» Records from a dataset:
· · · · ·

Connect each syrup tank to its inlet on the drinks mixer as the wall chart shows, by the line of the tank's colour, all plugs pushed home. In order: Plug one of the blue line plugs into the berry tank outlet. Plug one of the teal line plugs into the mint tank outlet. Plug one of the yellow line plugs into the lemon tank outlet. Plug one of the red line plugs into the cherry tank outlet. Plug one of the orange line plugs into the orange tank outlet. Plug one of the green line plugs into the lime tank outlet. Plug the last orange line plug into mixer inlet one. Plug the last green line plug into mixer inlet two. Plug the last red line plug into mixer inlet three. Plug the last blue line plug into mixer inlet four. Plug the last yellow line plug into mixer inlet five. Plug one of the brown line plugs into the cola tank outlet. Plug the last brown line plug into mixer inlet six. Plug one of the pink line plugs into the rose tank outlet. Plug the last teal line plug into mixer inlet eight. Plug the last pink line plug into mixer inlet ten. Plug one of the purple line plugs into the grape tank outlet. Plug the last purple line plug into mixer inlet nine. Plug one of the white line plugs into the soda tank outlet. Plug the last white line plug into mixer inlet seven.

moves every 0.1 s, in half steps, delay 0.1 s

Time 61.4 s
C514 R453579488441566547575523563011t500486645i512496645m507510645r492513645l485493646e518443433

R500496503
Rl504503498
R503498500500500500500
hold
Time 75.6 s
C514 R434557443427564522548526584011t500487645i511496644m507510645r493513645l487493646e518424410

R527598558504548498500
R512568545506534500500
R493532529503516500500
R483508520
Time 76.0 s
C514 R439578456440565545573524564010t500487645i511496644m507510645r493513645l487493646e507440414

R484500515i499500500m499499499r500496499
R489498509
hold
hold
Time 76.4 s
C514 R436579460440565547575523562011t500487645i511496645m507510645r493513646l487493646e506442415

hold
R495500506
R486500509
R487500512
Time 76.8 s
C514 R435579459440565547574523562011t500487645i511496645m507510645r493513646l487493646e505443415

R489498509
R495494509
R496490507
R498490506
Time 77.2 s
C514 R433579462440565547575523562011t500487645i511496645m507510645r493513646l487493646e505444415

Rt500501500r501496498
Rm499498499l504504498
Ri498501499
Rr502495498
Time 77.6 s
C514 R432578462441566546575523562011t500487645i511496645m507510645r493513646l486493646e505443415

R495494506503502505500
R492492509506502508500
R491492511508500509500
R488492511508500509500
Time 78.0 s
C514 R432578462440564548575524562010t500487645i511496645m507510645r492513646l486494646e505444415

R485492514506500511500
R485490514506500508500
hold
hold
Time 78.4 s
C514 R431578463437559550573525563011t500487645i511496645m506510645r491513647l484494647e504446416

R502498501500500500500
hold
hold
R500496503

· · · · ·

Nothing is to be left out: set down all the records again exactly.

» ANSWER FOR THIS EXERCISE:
Connect each syrup tank to its inlet on the drinks mixer as the wall chart shows, by the line of the tank's colour, all plugs pushed home. In order: Plug one of the blue line plugs into the berry tank outlet. Plug one of the teal line plugs into the mint tank outlet. Plug one of the yellow line plugs into the lemon tank outlet. Plug one of the red line plugs into the cherry tank outlet. Plug one of the orange line plugs into the orange tank outlet. Plug one of the green line plugs into the lime tank outlet. Plug the last orange line plug into mixer inlet one. Plug the last green line plug into mixer inlet two. Plug the last red line plug into mixer inlet three. Plug the last blue line plug into mixer inlet four. Plug the last yellow line plug into mixer inlet five. Plug one of the brown line plugs into the cola tank outlet. Plug the last brown line plug into mixer inlet six. Plug one of the pink line plugs into the rose tank outlet. Plug the last teal line plug into mixer inlet eight. Plug the last pink line plug into mixer inlet ten. Plug one of the purple line plugs into the grape tank outlet. Plug the last purple line plug into mixer inlet nine. Plug one of the white line plugs into the soda tank outlet. Plug the last white line plug into mixer inlet seven.

moves every 0.1 s, in half steps, delay 0.1 s

Time 61.4 s
C514 R453579488441566547575523563011t500486645i512496645m507510645r492513645l485493646e518443433

R500496503
Rl504503498
R503498500500500500500
hold
Time 75.6 s
C514 R434557443427564522548526584011t500487645i511496644m507510645r493513645l487493646e518424410

R527598558504548498500
R512568545506534500500
R493532529503516500500
R483508520
Time 76.0 s
C514 R439578456440565545573524564010t500487645i511496644m507510645r493513645l487493646e507440414

R484500515i499500500m499499499r500496499
R489498509
hold
hold
Time 76.4 s
C514 R436579460440565547575523562011t500487645i511496645m507510645r493513646l487493646e506442415

hold
R495500506
R486500509
R487500512
Time 76.8 s
C514 R435579459440565547574523562011t500487645i511496645m507510645r493513646l487493646e505443415

R489498509
R495494509
R496490507
R498490506
Time 77.2 s
C514 R433579462440565547575523562011t500487645i511496645m507510645r493513646l487493646e505444415

Rt500501500r501496498
Rm499498499l504504498
Ri498501499
Rr502495498
Time 77.6 s
C514 R432578462441566546575523562011t500487645i511496645m507510645r493513646l486493646e505443415

R495494506503502505500
R492492509506502508500
R491492511508500509500
R488492511508500509500
Time 78.0 s
C514 R432578462440564548575524562010t500487645i511496645m507510645r492513646l486494646e505444415

R485492514506500511500
R485490514506500508500
hold
hold
Time 78.4 s
C514 R431578463437559550573525563011t500487645i511496645m506510645r491513647l484494647e504446416

R502498501500500500500
hold
hold
R500496503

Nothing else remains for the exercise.